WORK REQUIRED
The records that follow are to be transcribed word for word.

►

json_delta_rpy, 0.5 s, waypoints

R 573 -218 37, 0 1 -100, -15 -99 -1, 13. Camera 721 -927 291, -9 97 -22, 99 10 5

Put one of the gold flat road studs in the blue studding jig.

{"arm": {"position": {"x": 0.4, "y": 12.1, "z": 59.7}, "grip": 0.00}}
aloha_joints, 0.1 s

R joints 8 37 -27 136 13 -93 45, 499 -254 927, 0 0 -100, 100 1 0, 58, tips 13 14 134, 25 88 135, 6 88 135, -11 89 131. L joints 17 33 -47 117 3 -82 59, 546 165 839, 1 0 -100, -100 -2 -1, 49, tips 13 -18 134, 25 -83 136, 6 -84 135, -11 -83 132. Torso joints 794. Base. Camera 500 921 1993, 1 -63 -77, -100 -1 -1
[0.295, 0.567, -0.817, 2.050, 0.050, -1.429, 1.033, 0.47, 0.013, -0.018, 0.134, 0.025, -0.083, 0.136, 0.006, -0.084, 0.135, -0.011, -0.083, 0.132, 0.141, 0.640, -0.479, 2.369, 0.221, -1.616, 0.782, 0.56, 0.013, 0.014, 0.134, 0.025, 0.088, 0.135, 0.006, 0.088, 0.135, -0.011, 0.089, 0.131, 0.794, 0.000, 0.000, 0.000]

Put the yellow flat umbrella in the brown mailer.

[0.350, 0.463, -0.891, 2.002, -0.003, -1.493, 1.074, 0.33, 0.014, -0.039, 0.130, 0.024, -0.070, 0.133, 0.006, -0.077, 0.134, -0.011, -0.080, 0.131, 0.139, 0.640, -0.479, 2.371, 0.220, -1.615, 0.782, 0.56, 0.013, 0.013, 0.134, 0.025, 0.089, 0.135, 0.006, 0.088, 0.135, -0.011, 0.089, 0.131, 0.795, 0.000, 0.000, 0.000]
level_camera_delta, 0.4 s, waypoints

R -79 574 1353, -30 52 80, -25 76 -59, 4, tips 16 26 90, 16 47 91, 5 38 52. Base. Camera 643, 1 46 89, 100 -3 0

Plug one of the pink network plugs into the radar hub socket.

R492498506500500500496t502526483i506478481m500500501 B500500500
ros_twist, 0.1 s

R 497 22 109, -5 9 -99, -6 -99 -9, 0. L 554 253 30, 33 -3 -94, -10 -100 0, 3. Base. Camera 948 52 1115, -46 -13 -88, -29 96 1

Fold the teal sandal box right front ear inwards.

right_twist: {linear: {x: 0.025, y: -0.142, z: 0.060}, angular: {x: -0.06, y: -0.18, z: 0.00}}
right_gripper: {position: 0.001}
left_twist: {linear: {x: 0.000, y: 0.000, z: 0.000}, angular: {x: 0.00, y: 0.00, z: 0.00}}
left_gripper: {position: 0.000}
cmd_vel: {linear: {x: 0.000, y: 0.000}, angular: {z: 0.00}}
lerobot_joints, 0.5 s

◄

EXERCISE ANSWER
json_delta_rpy, 0.5 s, waypoints

R 573 -218 37, 0 1 -100, -15 -99 -1, 13. Camera 721 -927 291, -9 97 -22, 99 10 5

Put one of the gold flat road studs in the blue studding jig.

{"arm": {"position": {"x": 0.4, "y": 12.1, "z": 59.7}, "grip": 0.00}}
aloha_joints, 0.1 s

R joints 8 37 -27 136 13 -93 45, 499 -254 927, 0 0 -100, 100 1 0, 58, tips 13 14 134, 25 88 135, 6 88 135, -11 89 131. L joints 17 33 -47 117 3 -82 59, 546 165 839, 1 0 -100, -100 -2 -1, 49, tips 13 -18 134, 25 -83 136, 6 -84 135, -11 -83 132. Torso joints 794. Base. Camera 500 921 1993, 1 -63 -77, -100 -1 -1
[0.295, 0.567, -0.817, 2.050, 0.050, -1.429, 1.033, 0.47, 0.013, -0.018, 0.134, 0.025, -0.083, 0.136, 0.006, -0.084, 0.135, -0.011, -0.083, 0.132, 0.141, 0.640, -0.479, 2.369, 0.221, -1.616, 0.782, 0.56, 0.013, 0.014, 0.134, 0.025, 0.088, 0.135, 0.006, 0.088, 0.135, -0.011, 0.089, 0.131, 0.794, 0.000, 0.000, 0.000]

Put the yellow flat umbrella in the brown mailer.

[0.350, 0.463, -0.891, 2.002, -0.003, -1.493, 1.074, 0.33, 0.014, -0.039, 0.130, 0.024, -0.070, 0.133, 0.006, -0.077, 0.134, -0.011, -0.080, 0.131, 0.139, 0.640, -0.479, 2.371, 0.220, -1.615, 0.782, 0.56, 0.013, 0.013, 0.134, 0.025, 0.089, 0.135, 0.006, 0.088, 0.135, -0.011, 0.089, 0.131, 0.795, 0.000, 0.000, 0.000]
level_camera_delta, 0.4 s, waypoints

R -79 574 1353, -30 52 80, -25 76 -59, 4, tips 16 26 90, 16 47 91, 5 38 52. Base. Camera 643, 1 46 89, 100 -3 0

Plug one of the pink network plugs into the radar hub socket.

R492498506500500500496t502526483i506478481m500500501 B500500500
ros_twist, 0.1 s

R 497 22 109, -5 9 -99, -6 -99 -9, 0. L 554 253 30, 33 -3 -94, -10 -100 0, 3. Base. Camera 948 52 1115, -46 -13 -88, -29 96 1

Fold the teal sandal box right front ear inwards.

right_twist: {linear: {x: 0.025, y: -0.142, z: 0.060}, angular: {x: -0.06, y: -0.18, z: 0.00}}
right_gripper: {position: 0.001}
left_twist: {linear: {x: 0.000, y: 0.000, z: 0.000}, angular: {x: 0.00, y: 0.00, z: 0.00}}
left_gripper: {position: 0.000}
cmd_vel: {linear: {x: 0.000, y: 0.000}, angular: {z: 0.00}}
lerobot_joints, 0.5 s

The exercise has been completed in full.